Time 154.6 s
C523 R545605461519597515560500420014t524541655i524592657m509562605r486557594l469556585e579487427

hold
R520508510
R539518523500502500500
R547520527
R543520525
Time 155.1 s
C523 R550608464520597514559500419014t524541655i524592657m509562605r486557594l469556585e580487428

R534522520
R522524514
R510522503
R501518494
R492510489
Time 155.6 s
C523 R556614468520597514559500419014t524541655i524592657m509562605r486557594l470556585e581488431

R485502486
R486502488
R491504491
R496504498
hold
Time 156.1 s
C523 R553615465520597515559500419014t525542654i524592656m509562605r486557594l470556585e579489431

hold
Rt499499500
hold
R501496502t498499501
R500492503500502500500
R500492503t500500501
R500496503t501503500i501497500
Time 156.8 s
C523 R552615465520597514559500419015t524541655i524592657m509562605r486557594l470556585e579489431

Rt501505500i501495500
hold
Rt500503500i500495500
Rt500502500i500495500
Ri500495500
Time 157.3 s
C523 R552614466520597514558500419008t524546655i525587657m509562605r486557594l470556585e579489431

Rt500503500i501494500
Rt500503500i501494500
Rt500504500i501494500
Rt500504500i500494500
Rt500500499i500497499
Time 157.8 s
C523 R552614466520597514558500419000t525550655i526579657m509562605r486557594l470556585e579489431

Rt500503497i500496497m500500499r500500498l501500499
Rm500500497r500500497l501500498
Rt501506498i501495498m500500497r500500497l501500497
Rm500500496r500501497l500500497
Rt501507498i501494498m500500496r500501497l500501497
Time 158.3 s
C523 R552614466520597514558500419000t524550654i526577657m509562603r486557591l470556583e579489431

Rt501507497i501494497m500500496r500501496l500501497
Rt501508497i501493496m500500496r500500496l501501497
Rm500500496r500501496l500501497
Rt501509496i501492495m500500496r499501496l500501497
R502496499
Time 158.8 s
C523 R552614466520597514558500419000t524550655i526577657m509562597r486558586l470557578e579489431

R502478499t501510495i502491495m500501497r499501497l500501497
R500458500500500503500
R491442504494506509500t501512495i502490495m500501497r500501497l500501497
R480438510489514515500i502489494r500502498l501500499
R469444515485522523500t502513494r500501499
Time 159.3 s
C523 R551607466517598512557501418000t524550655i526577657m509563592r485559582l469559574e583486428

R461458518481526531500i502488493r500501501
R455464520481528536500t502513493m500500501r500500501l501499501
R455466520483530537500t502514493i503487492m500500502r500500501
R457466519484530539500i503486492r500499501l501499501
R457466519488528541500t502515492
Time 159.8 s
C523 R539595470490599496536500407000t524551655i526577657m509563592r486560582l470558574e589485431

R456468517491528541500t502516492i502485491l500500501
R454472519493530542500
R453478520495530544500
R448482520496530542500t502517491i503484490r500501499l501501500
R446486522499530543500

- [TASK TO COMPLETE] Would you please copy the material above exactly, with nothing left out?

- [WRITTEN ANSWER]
Time 154.6 s
C523 R545605461519597515560500420014t524541655i524592657m509562605r486557594l469556585e579487427

hold
R520508510
R539518523500502500500
R547520527
R543520525
Time 155.1 s
C523 R550608464520597514559500419014t524541655i524592657m509562605r486557594l469556585e580487428

R534522520
R522524514
R510522503
R501518494
R492510489
Time 155.6 s
C523 R556614468520597514559500419014t524541655i524592657m509562605r486557594l470556585e581488431

R485502486
R486502488
R491504491
R496504498
hold
Time 156.1 s
C523 R553615465520597515559500419014t525542654i524592656m509562605r486557594l470556585e579489431

hold
Rt499499500
hold
R501496502t498499501
R500492503500502500500
R500492503t500500501
R500496503t501503500i501497500
Time 156.8 s
C523 R552615465520597514559500419015t524541655i524592657m509562605r486557594l470556585e579489431

Rt501505500i501495500
hold
Rt500503500i500495500
Rt500502500i500495500
Ri500495500
Time 157.3 s
C523 R552614466520597514558500419008t524546655i525587657m509562605r486557594l470556585e579489431

Rt500503500i501494500
Rt500503500i501494500
Rt500504500i501494500
Rt500504500i500494500
Rt500500499i500497499
Time 157.8 s
C523 R552614466520597514558500419000t525550655i526579657m509562605r486557594l470556585e579489431

Rt500503497i500496497m500500499r500500498l501500499
Rm500500497r500500497l501500498
Rt501506498i501495498m500500497r500500497l501500497
Rm500500496r500501497l500500497
Rt501507498i501494498m500500496r500501497l500501497
Time 158.3 s
C523 R552614466520597514558500419000t524550654i526577657m509562603r486557591l470556583e579489431

Rt501507497i501494497m500500496r500501496l500501497
Rt501508497i501493496m500500496r500500496l501501497
Rm500500496r500501496l500501497
Rt501509496i501492495m500500496r499501496l500501497
R502496499
Time 158.8 s
C523 R552614466520597514558500419000t524550655i526577657m509562597r486558586l470557578e579489431

R502478499t501510495i502491495m500501497r499501497l500501497
R500458500500500503500
R491442504494506509500t501512495i502490495m500501497r500501497l500501497
R480438510489514515500i502489494r500502498l501500499
R469444515485522523500t502513494r500501499
Time 159.3 s
C523 R551607466517598512557501418000t524550655i526577657m509563592r485559582l469559574e583486428

R461458518481526531500i502488493r500501501
R455464520481528536500t502513493m500500501r500500501l501499501
R455466520483530537500t502514493i503487492m500500502r500500501
R457466519484530539500i503486492r500499501l501499501
R457466519488528541500t502515492
Time 159.8 s
C523 R539595470490599496536500407000t524551655i526577657m509563592r486560582l470558574e589485431

R456468517491528541500t502516492i502485491l500500501
R454472519493530542500
R453478520495530544500
R448482520496530542500t502517491i503484490r500501499l501501500
R446486522499530543500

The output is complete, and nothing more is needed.